Flat to functional - origami engineering and the folded built environment

Metamaterial properties

If you’ve ever held a folded piece of paper, you’ll have realised that the properties (namely stiffness) of the material are drastically different to the flat ‘stock’ sheet. This can be thought of as a ‘meta’ property of the paper.

Metamaterial properties are not born of the crystal structure of the metal, or the grain of the timber, but instead are properties of the geometry and distribution of material. Stiffness or controlled flexibility, control of failure, shear or bending strength and so on. This terminology is applied usually at a very small scale but we can co-opt the idea to demonstrate how foldability or crease patterns can be thought of as a meta-property.

We already manipulate properties in the design of structural sections, but an I-section, or H-section isn’t always the best for say, torsion. So we also have hollow sections – circular and others.

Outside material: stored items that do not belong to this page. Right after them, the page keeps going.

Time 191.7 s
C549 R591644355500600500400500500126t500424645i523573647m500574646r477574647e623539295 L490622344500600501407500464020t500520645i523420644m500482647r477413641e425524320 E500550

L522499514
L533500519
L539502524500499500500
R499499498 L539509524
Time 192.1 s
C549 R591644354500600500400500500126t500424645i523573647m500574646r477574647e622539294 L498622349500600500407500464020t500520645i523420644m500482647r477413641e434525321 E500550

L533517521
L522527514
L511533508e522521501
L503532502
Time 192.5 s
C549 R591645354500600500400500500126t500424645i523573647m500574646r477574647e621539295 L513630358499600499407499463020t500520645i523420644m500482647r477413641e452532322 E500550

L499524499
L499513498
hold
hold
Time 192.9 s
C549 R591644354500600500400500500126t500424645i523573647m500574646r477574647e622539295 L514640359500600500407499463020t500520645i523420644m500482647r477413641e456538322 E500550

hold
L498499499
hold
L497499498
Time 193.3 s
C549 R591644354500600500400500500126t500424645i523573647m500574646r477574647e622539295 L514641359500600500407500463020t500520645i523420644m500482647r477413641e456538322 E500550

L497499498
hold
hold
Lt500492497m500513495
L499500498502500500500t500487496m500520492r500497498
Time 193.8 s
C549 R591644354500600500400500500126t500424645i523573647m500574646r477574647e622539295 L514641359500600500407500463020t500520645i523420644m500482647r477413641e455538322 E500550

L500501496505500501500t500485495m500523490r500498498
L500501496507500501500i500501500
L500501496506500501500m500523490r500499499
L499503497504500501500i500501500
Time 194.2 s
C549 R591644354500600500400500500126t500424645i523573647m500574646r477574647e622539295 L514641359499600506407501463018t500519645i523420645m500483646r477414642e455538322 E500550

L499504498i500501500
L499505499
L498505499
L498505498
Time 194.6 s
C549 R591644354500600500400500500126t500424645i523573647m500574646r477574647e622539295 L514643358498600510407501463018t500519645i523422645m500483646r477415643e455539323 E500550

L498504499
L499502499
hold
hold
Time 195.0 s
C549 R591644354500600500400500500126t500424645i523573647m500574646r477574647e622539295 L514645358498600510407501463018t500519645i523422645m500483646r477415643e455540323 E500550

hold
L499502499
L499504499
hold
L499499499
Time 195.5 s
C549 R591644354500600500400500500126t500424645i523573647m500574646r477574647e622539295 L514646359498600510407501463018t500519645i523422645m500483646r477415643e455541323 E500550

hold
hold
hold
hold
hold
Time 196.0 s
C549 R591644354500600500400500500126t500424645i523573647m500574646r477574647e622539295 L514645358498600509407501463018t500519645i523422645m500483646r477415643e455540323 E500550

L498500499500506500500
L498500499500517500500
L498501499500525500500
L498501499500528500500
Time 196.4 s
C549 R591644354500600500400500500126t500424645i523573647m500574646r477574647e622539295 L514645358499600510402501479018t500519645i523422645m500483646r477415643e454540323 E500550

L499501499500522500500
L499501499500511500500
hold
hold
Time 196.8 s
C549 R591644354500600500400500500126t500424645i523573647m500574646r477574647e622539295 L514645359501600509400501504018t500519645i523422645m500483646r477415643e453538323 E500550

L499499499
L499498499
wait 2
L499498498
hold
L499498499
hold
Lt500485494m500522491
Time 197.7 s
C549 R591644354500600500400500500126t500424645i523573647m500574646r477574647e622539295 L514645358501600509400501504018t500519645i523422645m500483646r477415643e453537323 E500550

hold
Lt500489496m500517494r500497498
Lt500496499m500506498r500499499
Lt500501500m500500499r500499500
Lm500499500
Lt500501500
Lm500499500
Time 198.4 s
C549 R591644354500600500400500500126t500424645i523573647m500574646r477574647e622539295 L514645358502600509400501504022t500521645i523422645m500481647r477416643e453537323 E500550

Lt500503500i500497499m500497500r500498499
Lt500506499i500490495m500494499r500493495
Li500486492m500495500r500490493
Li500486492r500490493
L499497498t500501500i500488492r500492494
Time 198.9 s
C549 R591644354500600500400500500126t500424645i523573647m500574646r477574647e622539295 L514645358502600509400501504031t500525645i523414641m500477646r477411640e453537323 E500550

This is basic geometric manipulation of a section. On a larger scale, we manipulate schemes to better suit structural layouts for efficiency, but moving in the other direction – down to a smaller level we can use carefully planned folding to create geometric mechanical advantage for structural members.

Naturally, if you’ve ever worked with composite construction, you’re likely well aware of the folded sheet metal deck that forms the tension flange of a slab. These span a certain distance depending on the depth and thickness of the sheet.

From big to small

If we were to carefully design elements to be folded on-site in a controlled manner, we could transport bulk sheet materials in the form of timber panels with designed hinges, or sheet steel with thinned section in areas where we wish to bend them.

When loaded, a sheet of steel would then fold into a pre-determined ‘service geometry’ in the same way a precambered beam controls deflections.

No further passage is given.